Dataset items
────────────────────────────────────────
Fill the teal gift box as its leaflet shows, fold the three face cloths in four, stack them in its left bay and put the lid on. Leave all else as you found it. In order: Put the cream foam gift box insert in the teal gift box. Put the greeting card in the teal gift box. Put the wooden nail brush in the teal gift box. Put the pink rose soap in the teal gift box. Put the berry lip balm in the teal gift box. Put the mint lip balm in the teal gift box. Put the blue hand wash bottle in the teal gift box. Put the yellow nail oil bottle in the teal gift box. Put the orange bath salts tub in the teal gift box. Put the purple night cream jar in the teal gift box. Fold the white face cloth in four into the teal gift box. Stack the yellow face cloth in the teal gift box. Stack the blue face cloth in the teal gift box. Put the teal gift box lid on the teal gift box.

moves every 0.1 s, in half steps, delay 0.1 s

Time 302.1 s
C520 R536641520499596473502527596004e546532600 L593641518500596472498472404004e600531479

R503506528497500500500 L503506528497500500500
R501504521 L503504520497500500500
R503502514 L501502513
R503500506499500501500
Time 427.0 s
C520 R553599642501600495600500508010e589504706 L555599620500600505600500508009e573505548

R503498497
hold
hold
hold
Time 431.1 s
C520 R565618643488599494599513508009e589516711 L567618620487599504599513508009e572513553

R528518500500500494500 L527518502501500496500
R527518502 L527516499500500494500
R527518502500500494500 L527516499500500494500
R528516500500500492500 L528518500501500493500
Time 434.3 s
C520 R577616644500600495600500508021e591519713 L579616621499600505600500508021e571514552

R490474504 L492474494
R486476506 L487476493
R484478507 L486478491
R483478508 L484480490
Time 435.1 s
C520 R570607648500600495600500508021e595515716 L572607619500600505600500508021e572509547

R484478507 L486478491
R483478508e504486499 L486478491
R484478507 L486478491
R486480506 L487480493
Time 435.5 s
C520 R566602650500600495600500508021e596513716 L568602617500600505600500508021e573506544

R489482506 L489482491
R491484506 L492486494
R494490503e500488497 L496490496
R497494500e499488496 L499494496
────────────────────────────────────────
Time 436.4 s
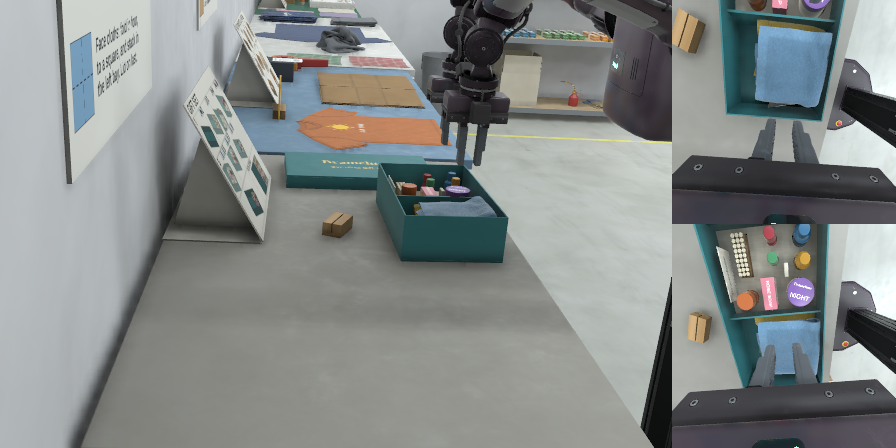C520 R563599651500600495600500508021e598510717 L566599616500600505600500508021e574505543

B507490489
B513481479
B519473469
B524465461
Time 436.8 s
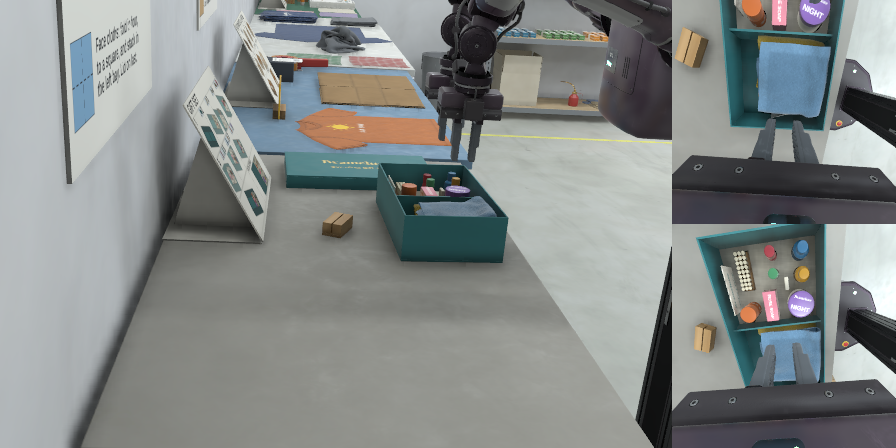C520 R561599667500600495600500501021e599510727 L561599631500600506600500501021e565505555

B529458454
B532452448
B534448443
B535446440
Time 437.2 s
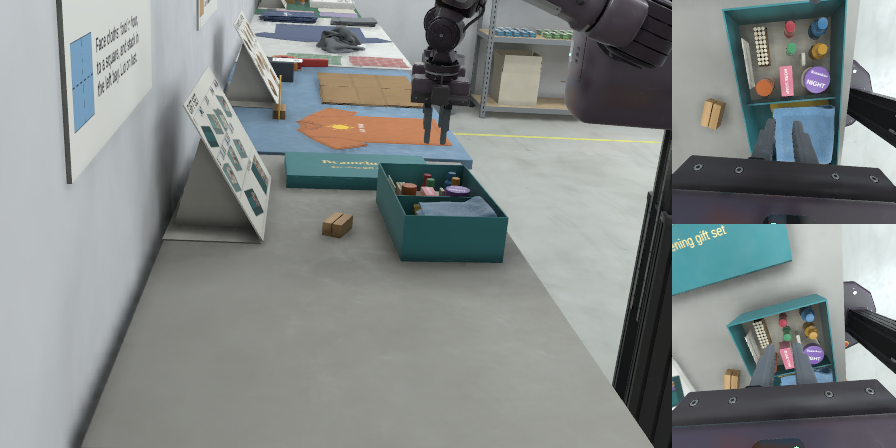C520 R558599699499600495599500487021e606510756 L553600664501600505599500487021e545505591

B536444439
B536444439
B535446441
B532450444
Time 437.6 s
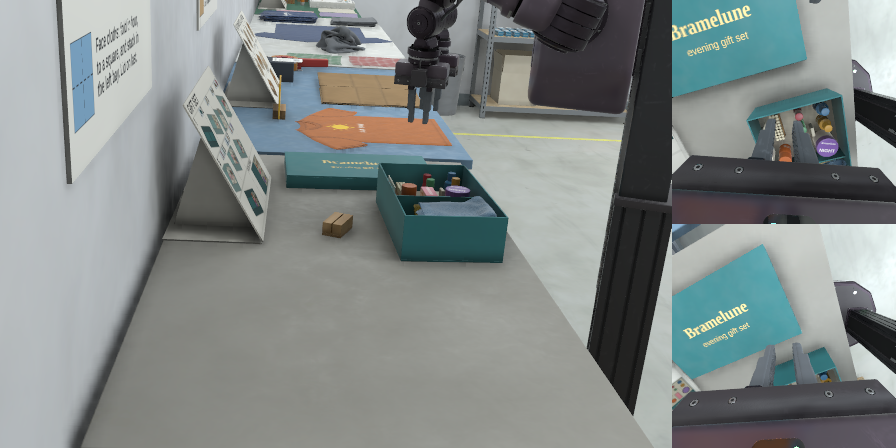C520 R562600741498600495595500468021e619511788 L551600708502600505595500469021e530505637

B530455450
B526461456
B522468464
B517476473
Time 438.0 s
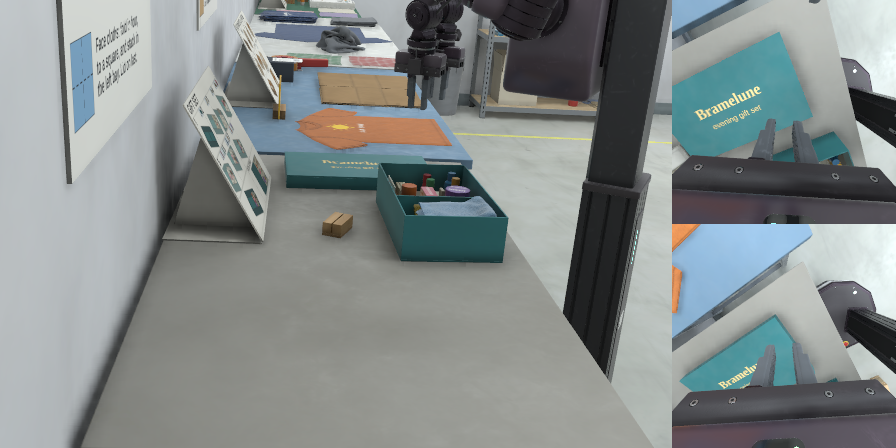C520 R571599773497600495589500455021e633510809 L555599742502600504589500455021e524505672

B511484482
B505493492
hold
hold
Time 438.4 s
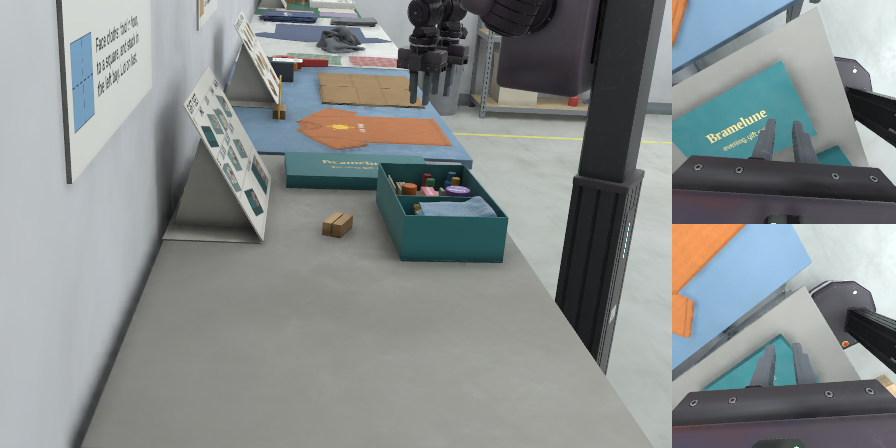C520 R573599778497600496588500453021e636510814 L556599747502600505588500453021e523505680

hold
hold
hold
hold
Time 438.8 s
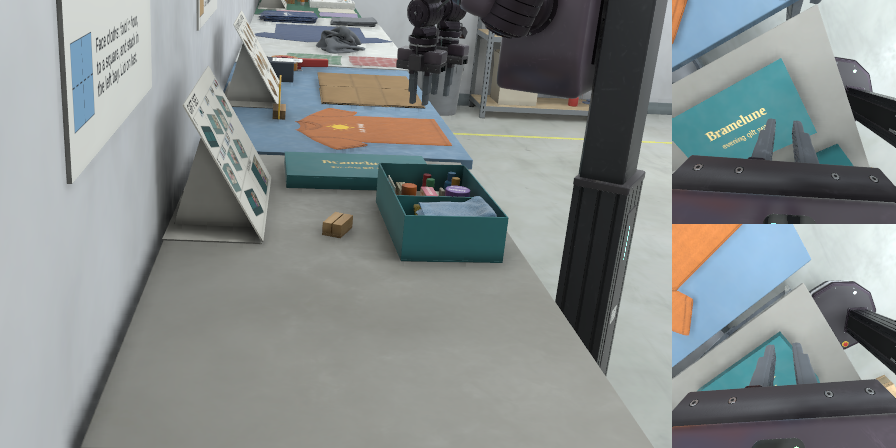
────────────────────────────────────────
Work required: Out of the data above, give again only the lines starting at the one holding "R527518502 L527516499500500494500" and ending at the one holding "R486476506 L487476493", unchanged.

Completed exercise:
R527518502 L527516499500500494500
R527518502500500494500 L527516499500500494500
R528516500500500492500 L528518500501500493500
Time 434.3 s
C520 R577616644500600495600500508021e591519713 L579616621499600505600500508021e571514552

R490474504 L492474494
R486476506 L487476493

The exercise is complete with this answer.